The problems only mount up from there. Use a conventional search engine to find a clinic, and that search is logged. Phone or email to make an appointment, and that is logged too. Use a digital map to get there – logged. Use a credit or debit card to pay – logged. Text a friend for moral support – logged. Suddenly, all of the technology that has been making modern women’s lives easier – and often safer – takes on a sinister dimension.
The Digital Defense Fund was established in 2017 “to leverage technology to defend and secure access to abortion” by helping organisations to improve their digital security. Since Friday’s Supreme Court ruling, it has been sharing advice about abortion and pregnancy privacy, working with an illustrator on easy-to-share graphics.
These are an excellent resource, but the questions posed are a little overwhelming: Want to avoid advertisements related to pregnancy/abortion? Worried about your phone company having copies of your browsing or texts about your abortion? Worried about someone reading your messages or browser history? Worried about protesters outside the clinic?
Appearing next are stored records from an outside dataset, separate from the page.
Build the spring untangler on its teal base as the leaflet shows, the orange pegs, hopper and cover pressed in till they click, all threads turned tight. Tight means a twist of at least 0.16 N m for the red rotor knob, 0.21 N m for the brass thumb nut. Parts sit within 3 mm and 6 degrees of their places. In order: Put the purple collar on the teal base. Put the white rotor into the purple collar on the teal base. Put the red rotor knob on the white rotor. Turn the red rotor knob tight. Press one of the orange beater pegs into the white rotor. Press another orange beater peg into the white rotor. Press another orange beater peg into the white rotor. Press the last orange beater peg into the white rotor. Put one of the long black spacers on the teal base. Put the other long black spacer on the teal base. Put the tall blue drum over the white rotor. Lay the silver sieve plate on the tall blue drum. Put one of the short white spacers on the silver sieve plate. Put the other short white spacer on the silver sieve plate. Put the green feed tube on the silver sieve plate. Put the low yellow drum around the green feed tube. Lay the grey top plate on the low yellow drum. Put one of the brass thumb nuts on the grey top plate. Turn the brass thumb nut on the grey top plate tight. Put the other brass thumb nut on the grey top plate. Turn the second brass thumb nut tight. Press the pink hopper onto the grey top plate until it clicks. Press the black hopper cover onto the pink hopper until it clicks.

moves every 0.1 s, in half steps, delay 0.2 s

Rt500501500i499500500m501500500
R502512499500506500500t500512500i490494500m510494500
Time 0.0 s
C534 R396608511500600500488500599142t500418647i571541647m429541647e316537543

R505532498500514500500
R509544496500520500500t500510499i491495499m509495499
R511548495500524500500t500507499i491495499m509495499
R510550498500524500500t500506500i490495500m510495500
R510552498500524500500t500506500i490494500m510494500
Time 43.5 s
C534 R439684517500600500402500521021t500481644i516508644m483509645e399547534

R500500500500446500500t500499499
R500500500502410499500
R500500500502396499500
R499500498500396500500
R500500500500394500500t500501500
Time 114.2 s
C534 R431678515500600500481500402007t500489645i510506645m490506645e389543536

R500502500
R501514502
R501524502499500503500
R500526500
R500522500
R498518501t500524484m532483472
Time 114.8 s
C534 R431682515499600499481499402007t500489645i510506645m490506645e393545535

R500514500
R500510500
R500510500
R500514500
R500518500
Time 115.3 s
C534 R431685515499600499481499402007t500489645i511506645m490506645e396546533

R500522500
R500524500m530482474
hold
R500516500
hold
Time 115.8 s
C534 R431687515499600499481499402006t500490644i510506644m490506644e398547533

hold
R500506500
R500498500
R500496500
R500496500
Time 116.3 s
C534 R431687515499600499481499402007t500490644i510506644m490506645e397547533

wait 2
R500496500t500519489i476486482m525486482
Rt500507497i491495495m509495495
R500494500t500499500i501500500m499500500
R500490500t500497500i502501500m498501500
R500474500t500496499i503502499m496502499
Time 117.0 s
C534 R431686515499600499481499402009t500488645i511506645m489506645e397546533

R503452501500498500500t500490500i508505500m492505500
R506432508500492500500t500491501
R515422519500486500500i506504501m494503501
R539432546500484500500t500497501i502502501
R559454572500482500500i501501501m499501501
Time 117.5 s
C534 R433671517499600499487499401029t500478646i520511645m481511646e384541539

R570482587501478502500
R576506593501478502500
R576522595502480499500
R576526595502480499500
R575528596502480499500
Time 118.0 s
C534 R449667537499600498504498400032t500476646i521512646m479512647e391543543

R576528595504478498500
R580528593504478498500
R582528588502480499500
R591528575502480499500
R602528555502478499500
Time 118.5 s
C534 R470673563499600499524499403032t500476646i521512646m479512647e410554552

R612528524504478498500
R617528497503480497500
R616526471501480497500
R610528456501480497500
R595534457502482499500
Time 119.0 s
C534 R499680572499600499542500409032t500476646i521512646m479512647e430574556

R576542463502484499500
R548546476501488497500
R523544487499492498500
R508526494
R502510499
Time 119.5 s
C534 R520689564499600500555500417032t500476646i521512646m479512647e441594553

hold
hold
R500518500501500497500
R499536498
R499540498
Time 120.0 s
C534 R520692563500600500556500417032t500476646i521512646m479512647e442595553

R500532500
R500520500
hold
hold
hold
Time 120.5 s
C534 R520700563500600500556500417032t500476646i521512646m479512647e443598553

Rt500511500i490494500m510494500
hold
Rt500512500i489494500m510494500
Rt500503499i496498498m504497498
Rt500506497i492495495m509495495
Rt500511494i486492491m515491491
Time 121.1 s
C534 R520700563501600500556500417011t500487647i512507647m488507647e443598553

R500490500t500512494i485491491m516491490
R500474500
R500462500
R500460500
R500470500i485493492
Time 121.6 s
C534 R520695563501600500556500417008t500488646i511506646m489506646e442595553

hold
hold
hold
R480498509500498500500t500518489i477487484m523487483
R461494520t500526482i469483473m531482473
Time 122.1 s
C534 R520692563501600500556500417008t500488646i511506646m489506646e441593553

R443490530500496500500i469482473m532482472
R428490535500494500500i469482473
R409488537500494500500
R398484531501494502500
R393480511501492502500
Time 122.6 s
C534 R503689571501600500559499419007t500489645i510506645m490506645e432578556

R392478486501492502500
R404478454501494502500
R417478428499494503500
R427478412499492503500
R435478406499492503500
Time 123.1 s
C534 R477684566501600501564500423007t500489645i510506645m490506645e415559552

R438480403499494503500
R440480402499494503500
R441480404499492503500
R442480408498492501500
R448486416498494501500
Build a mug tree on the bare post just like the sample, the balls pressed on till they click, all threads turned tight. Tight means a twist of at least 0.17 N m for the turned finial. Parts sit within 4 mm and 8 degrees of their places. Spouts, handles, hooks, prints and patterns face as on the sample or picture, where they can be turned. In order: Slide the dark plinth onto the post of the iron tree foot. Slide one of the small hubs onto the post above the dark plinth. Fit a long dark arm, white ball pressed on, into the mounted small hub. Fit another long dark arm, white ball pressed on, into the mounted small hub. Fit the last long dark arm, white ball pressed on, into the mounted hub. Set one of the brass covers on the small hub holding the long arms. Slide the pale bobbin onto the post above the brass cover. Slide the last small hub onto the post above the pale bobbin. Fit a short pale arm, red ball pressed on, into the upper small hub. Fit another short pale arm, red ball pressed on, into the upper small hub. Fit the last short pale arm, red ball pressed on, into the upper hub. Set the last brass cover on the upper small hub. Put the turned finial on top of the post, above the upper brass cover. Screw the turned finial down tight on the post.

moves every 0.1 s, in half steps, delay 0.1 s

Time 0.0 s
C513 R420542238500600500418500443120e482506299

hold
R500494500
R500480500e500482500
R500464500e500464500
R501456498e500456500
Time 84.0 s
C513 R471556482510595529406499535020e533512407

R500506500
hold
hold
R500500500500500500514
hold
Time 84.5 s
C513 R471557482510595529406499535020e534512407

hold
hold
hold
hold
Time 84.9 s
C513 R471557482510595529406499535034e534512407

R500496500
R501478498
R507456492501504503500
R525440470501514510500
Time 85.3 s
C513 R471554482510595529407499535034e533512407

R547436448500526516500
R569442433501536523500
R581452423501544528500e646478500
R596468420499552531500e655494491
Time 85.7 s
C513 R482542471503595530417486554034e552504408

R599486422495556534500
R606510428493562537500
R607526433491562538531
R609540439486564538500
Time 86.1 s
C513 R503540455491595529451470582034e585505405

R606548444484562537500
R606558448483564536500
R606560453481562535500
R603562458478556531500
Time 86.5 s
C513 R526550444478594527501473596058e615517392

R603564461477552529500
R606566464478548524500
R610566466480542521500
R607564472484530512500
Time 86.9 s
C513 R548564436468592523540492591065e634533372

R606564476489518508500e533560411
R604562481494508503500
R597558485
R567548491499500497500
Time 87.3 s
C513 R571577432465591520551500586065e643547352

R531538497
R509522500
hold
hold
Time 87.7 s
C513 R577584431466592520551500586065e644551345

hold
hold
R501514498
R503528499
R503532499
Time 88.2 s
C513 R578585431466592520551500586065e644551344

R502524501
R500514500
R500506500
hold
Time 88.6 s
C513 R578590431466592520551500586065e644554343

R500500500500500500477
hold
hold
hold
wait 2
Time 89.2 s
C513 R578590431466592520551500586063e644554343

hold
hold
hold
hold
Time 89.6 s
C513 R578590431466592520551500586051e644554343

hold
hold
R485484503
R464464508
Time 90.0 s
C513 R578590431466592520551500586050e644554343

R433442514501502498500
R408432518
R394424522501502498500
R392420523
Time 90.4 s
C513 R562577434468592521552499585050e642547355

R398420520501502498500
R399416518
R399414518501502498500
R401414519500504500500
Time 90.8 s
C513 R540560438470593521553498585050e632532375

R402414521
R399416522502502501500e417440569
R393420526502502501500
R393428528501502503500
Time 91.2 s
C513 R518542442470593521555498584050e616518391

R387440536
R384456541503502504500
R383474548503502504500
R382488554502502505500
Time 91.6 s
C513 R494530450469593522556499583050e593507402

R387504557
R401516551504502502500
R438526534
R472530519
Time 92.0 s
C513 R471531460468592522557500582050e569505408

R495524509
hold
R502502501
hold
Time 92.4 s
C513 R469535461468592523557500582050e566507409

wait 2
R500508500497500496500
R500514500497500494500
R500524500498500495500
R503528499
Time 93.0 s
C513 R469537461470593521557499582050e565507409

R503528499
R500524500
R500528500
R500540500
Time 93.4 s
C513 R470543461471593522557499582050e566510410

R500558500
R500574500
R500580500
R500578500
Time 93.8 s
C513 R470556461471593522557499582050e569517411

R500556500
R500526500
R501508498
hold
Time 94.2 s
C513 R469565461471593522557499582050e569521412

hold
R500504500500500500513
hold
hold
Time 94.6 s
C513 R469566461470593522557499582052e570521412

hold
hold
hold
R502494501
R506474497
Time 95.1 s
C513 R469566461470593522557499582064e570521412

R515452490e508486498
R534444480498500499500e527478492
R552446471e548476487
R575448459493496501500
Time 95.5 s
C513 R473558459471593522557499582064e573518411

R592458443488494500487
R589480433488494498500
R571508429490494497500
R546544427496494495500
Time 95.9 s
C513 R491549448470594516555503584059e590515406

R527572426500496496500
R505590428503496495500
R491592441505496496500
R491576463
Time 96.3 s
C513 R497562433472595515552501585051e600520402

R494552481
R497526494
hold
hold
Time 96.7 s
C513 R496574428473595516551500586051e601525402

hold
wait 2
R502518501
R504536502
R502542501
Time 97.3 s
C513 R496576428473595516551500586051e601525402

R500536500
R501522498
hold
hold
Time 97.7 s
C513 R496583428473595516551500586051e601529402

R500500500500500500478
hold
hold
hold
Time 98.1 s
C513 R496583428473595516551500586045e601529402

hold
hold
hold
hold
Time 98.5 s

If you weren’t worried about these things before, you would be after realising just how much of your communications and movements are under surveillance. Even if you don’t live in the United States, even if you aren’t a woman, even if you would never personally have an abortion, the questions should give you pause.
Anyone who attends rallies, stages protests, or engages in civil disobedience needs to be mindful of how much information they are sharing and with whom (and how likely it is to be shared with authorities in the future). Anyone whose phone usage and browsing history can be accessed by a partner (or for that matter an employer) should be conscious of this too.
There will be those who say that anyone strapping a monitor to their wrist or carrying a GPS device wherever they go is signing up to live in a dystopia, so what did they expect? But we can’t turn back the clock completely. The question now is, who can we really trust to educate us about preserving our privacy? I can guess which firms would be the first to volunteer – the same ones that are monitoring us.